Further, Belloc sees capitalism as unable to reach its extremes, hampered by extreme waste, a finite labor pool, and competition. To insulate itself from these issues, the owners of capital restrict freedom and undercut competition.

====Solutions to instability====
Belloc believed the instability caused by capitalism would eventually trend towards stability by becoming one of three social arrangements: slavery, socialism, or property. (Note: Belloc notes that there could possibly exist mixtures of any of the three social arrangements, but that each serves as "a dominant type" from which "no fourth arrangement can be devised". He does not expand on this.) He contends that two factors, which combined, are unworkable: the ownership of the means of production by a few and freedom for all. With regards to freedom, Belloc considers it a moral obligation to reject any "direct and conscious establishment of slavery as a solution to the problem of Capitalism". Thus, disruption of minute number of owners over the means of production remains the only way of creating a state which serves to benefit society. Belloc writes:

If you are suffering because property is restricted to a few, you can alter that factor in the problem either by putting property into the hands of many, or by putting it into the hands of none. There is no third course.
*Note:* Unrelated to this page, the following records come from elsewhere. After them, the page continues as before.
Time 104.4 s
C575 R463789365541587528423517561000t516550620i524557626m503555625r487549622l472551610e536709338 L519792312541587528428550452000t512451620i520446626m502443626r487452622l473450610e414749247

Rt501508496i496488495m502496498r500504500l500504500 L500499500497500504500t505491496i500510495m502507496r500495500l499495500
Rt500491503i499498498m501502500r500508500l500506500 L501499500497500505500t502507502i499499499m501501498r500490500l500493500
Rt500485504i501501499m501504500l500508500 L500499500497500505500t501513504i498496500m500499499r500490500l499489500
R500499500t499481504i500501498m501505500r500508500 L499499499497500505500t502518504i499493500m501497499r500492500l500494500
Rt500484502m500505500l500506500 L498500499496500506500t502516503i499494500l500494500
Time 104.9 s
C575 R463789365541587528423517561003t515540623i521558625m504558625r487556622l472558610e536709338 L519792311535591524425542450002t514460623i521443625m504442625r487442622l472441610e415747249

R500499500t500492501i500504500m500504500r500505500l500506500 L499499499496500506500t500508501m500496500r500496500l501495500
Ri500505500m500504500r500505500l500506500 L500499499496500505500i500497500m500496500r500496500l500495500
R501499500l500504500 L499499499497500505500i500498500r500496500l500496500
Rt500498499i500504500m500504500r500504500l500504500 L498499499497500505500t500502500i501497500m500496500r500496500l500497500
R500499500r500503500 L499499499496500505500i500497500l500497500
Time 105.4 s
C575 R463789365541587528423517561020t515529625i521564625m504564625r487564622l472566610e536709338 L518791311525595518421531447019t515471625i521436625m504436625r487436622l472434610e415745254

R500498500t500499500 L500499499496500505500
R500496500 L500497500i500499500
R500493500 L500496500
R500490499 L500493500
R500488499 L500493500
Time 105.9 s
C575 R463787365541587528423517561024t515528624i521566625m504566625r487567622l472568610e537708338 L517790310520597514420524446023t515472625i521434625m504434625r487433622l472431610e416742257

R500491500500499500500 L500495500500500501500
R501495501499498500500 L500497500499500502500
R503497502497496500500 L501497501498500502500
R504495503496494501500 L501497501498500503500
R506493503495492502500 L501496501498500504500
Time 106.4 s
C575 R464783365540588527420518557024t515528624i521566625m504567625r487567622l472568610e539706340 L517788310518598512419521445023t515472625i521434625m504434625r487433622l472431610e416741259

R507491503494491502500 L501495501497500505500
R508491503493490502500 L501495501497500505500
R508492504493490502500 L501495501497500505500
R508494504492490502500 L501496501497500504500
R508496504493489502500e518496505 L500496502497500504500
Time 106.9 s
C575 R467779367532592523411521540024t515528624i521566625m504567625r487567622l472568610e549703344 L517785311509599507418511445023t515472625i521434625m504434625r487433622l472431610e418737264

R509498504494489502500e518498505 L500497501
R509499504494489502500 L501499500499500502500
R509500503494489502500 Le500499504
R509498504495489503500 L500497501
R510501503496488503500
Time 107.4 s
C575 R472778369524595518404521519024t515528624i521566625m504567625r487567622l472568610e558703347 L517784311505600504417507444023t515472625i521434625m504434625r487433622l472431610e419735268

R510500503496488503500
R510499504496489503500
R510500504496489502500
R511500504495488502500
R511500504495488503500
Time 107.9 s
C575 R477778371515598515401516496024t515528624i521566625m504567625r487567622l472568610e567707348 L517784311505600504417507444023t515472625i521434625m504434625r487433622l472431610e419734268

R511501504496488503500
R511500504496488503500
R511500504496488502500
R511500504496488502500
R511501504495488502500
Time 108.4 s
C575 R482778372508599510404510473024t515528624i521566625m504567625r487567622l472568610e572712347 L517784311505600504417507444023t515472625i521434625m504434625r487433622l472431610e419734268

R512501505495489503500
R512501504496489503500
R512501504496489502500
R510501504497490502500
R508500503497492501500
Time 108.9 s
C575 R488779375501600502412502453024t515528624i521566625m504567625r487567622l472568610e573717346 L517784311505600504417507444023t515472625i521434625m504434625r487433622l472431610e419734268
===Vulnerability in reform===

All forces, then, are making for the Servile State [...] The generous reformer is canalised towards it; the ungenerous one finds it a very mirror of his ideal; the herd of "practical" men meet at every stage in its inception the practical steps which they expected and demanded; while that proletarian mass upon whom the experiment is being tried have lost the tradition of property and of freedom which might resist the change, and are most powerfully inclined to its acceptance by the positive benefits which it confers.
— Hilaire Belloc, The Servile State, Making for the Servile State, p. 100

Belloc did not believe that the reformers of his day had appropriate answers to the problem of capitalism. Although he considered a large number of socialists to be honorably attempting to curtail the worst elements of capitalism, he felt that their approaches were both too conciliatory to capitalism and too easily "canalized" by capitalists seeking to preserve their status, leading to servility rather than the socialism that they aimed for. For Belloc, the problem of socialism is that it is myopic and appeals to the same goals as capitalism; its short-sightedness allows capital to make certain concessions, such as a minimum wage, which do indisputably help the impoverished, but in doing so gave capital the ability to institutionalize itself to the state. Other reformers, particularly those who saw themselves as practical non-socialists, simply failed to make any meaningful difference at all. The proletariat resigns to wage-earning instead of property-owning and gives servile institutions easier headway.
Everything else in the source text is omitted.